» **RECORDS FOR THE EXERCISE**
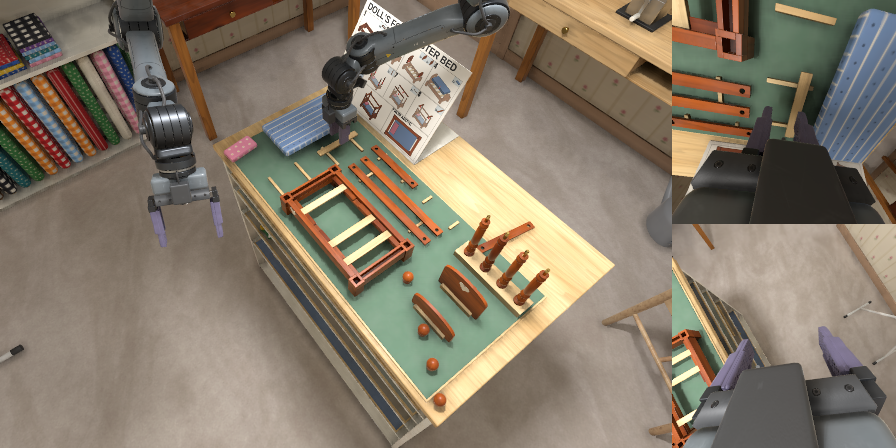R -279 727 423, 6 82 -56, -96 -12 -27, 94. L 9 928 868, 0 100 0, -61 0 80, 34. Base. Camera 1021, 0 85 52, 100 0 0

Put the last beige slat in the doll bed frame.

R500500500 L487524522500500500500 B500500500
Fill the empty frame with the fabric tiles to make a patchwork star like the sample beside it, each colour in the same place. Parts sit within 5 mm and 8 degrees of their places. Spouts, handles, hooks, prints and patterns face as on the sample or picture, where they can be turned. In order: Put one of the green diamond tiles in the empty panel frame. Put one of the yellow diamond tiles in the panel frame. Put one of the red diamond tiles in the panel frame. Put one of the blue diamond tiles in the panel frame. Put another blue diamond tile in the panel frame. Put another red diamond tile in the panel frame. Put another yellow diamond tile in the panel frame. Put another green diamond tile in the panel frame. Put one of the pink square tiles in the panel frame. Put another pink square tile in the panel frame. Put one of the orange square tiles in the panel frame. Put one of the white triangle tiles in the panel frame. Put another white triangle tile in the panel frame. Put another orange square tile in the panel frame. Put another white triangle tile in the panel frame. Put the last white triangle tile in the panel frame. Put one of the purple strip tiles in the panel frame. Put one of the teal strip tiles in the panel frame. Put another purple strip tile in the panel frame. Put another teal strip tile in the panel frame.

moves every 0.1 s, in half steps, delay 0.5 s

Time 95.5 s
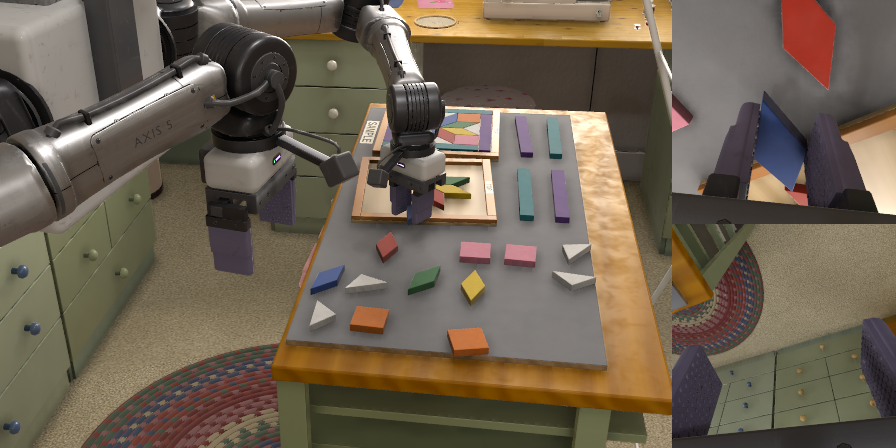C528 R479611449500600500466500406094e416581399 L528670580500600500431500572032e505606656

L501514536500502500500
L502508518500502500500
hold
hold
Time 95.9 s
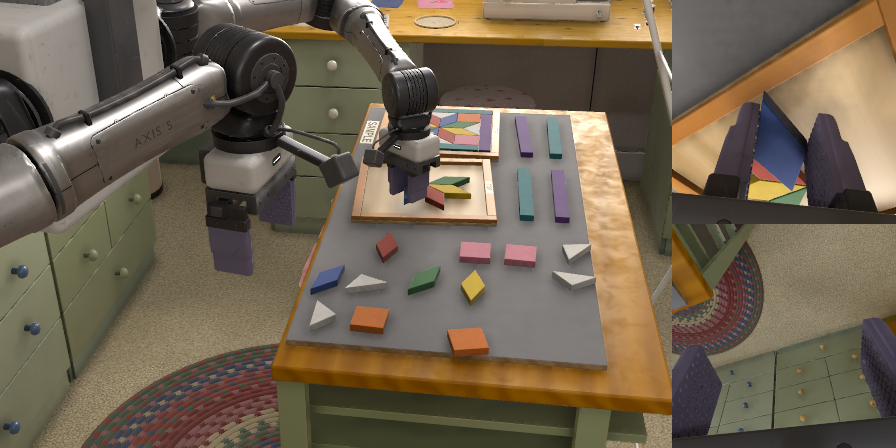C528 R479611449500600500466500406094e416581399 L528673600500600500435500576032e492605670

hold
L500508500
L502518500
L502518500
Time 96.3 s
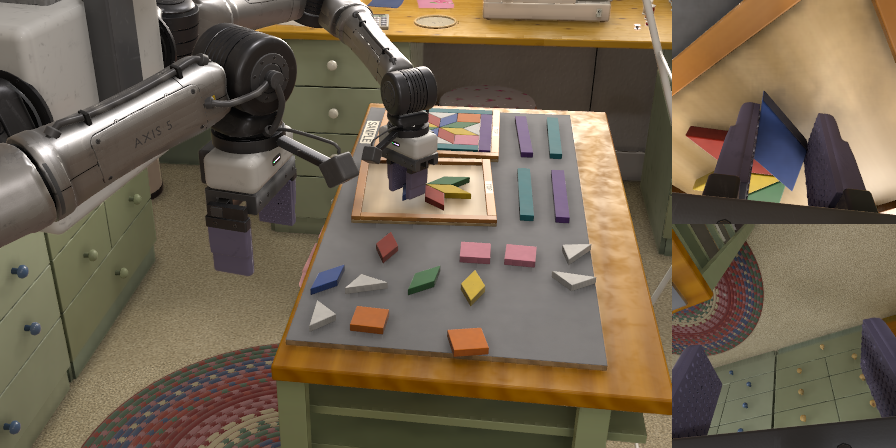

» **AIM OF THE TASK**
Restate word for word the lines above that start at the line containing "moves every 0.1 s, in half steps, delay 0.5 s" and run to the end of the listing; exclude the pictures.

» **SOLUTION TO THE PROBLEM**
moves every 0.1 s, in half steps, delay 0.5 s

Time 95.5 s
C528 R479611449500600500466500406094e416581399 L528670580500600500431500572032e505606656

L501514536500502500500
L502508518500502500500
hold
hold
Time 95.9 s
C528 R479611449500600500466500406094e416581399 L528673600500600500435500576032e492605670

hold
L500508500
L502518500
L502518500
Time 96.3 s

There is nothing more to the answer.